1回観たらしばらくは観なくて良いかな……~映画『MIND GAME マインド・ゲーム』~
アニメ業界を知る人間なら、湯浅政明監督のことを知らない人はいないでしょう。
そんな湯浅監督の初長編アニメ映画作品が、この『MIND GAME マインド・ゲーム』です。
はっきり言って、観る人を選びます。
楽しめる人は楽しめるでしょうが、楽しめない人は楽しめないでしょう。
もちろん、どの作品でもそれはあるのですが、この作品はあまりにもアクが強すぎるためです。
もともと湯浅監督の作画自体、アクが強いのですが、この作品は演出もまさにやりたい放題。
登場人物の顔が突然声優を務めている芸人さんの顔になったり、意味がよくわからないダンスシーンがあったり。
エログロとまでは言えませんが、なんとも感想に困ってしまいます。
これらの演出が面白ければ「面白い!」と言えるのですが……。
いや、映像表現としての面白さはあるんですよ。
しかしそれが「映画としての面白さ」につながっているか、と言われると、ちょっと首を傾げてしまう感じでして。
実写ではとてもできない映像を観せてくれる、という意味では、アニメ映画としての存在意義は非常に高く評価できるのですが。
こうやって映像表現の部分にばかり、つい注目してしまいがちですが、ストーリーやテーマは実は非常にわかりやすいんですよね。
死人が生き返ったり、巨大クジラのお腹の中に閉じ込められたり、ストーリーはぶっ飛んではいますが、複雑に入り組んでいるわけではありません。
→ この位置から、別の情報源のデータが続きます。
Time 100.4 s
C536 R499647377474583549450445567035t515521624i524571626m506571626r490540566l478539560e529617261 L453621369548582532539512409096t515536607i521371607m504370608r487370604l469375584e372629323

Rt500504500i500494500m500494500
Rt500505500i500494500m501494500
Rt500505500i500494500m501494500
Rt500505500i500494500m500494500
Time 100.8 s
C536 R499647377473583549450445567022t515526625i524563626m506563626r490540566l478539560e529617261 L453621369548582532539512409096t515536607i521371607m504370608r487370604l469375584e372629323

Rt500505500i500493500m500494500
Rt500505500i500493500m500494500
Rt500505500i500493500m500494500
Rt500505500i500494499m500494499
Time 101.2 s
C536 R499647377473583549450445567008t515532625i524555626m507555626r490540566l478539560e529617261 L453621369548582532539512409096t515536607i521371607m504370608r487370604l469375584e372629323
演出によって、入り組んでいるように見えている、というのはあるかもしれませんが。
またテーマは「人生は自分の選択次第で如何様にも変わる」「何事も強い意志(マインド)を持って、全力で取り組め」的な感じでしょうか。
こう書いてみると、それほど珍しいテーマを扱っているわけでもないのがわかるでしょう。
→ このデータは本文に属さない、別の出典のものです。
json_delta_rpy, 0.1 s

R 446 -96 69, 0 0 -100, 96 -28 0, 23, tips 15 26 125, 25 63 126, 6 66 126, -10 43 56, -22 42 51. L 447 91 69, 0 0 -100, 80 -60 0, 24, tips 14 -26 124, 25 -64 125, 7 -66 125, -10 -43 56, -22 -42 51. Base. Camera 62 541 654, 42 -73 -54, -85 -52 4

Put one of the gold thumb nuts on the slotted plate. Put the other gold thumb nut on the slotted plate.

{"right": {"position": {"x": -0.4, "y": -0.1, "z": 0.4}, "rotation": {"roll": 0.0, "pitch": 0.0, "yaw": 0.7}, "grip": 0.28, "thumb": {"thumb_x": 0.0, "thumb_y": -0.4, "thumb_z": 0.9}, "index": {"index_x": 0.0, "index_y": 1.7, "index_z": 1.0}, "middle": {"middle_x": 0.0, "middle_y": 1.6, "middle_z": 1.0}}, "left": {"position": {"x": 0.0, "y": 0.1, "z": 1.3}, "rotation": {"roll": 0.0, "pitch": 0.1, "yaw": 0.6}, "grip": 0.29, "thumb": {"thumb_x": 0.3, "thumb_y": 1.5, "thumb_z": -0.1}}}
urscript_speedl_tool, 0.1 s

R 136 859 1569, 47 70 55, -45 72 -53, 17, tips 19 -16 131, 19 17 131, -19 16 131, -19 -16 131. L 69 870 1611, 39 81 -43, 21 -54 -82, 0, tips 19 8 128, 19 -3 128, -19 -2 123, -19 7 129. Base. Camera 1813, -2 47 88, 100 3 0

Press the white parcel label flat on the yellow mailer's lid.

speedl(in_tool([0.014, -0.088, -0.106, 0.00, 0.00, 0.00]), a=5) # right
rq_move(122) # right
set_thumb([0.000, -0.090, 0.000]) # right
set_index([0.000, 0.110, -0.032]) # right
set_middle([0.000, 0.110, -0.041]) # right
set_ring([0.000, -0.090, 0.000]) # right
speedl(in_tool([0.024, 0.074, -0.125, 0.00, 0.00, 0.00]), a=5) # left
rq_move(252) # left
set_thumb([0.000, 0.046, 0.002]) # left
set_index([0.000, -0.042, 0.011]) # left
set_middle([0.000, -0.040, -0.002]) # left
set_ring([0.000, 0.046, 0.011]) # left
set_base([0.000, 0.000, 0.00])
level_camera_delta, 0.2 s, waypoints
この映画は、ともかく「湯浅政明」という監督の演出センスでここまで知られている、と言っても過言ではないのではないでしょうか。
やたらと高く評価する人もいますが、正直に言うと「そこまで高評価か?」と思ってしまう部分はありますね。
ほかの特徴と言えば、吉本興業の芸人さんが多数声優を担当している、て部分ですかね。
20年前の作品ですので、若い頃の今田耕司さんや山口智充さんの顔が大画面で見られます。
私にとっては、芸人さんでなく本職の声優さんでも良かったと思いますが……この世界観には、ちょっと微妙に聞こえる芸人さんたちの演技が合っている、と言えなくもないでしょう。
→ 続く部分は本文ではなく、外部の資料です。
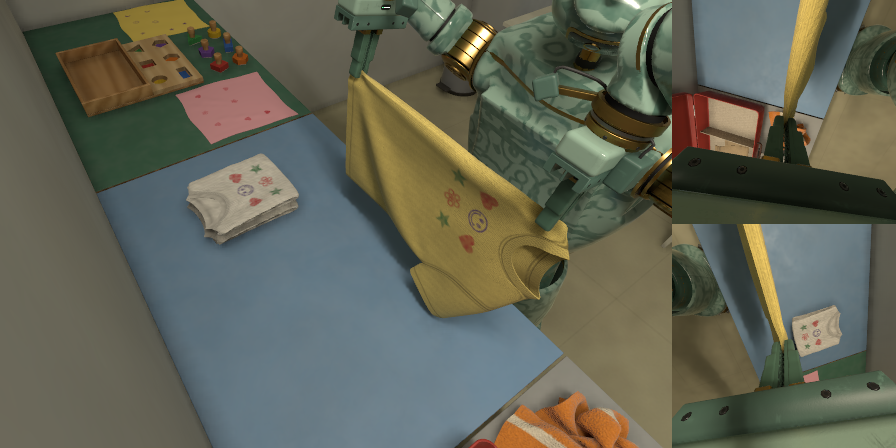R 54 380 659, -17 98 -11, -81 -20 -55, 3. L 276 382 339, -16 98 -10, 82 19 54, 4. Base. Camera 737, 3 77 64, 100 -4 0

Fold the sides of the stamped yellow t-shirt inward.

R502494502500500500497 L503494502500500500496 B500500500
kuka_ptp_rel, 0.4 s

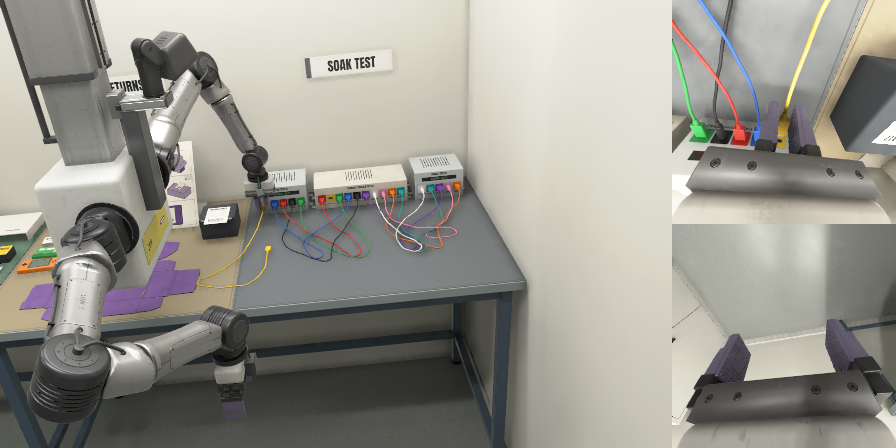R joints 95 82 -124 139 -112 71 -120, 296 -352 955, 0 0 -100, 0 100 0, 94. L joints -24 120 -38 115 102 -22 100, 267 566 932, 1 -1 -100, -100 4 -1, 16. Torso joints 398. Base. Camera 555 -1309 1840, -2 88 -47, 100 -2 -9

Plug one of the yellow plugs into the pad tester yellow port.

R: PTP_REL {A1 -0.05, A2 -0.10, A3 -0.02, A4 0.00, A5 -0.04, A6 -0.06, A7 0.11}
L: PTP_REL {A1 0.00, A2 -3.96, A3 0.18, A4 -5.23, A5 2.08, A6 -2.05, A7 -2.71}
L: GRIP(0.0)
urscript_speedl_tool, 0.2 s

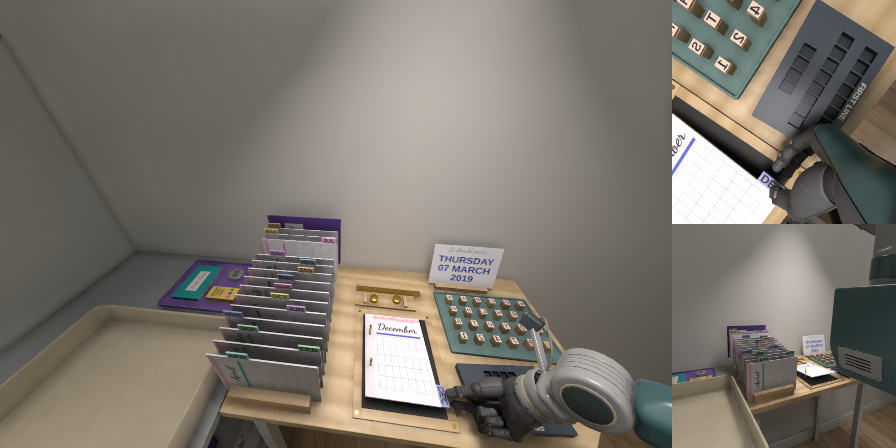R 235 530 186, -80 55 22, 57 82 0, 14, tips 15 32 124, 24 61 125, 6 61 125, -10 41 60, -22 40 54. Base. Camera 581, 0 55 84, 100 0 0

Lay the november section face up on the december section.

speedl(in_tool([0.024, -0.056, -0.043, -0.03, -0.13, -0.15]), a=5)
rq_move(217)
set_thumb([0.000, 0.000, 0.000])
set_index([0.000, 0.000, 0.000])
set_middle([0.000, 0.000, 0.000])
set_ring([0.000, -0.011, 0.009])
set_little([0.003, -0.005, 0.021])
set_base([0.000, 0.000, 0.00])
……しかし当時、芸人さん目当てでこの映画を観に来た人たちは、鑑賞後に何を思ったのでしょうか。
そのあたり、ちょっと気になるところです。
私は2024年に鑑賞したため「まあ、湯浅作品だしな」ですべて納得はできましたが……。
数年後、何かの拍子で思い出して「もう一回観てみようかな」と思いそうです。
とりあえず、しばらくは観なくても大丈夫かと思いますが。